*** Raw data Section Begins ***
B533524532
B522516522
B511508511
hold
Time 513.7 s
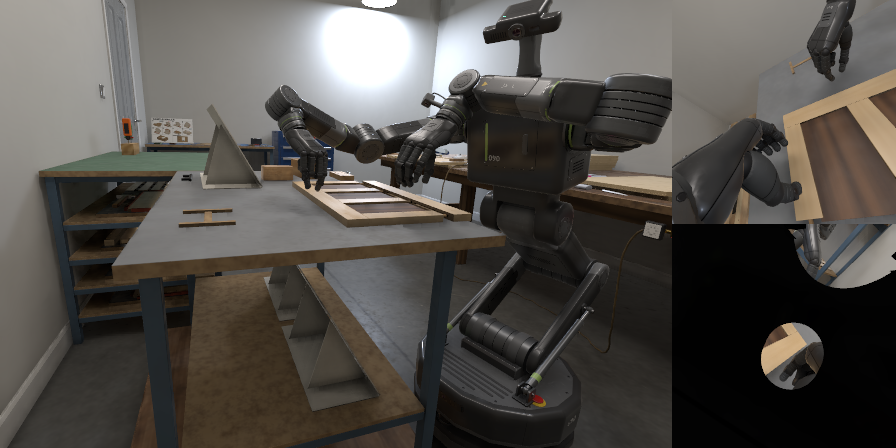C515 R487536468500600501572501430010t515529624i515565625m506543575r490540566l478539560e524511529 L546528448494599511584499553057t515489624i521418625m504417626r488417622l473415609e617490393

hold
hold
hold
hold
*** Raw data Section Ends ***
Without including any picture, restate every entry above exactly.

B533524532
B522516522
B511508511
hold
Time 513.7 s
C515 R487536468500600501572501430010t515529624i515565625m506543575r490540566l478539560e524511529 L546528448494599511584499553057t515489624i521418625m504417626r488417622l473415609e617490393

hold
hold
hold
hold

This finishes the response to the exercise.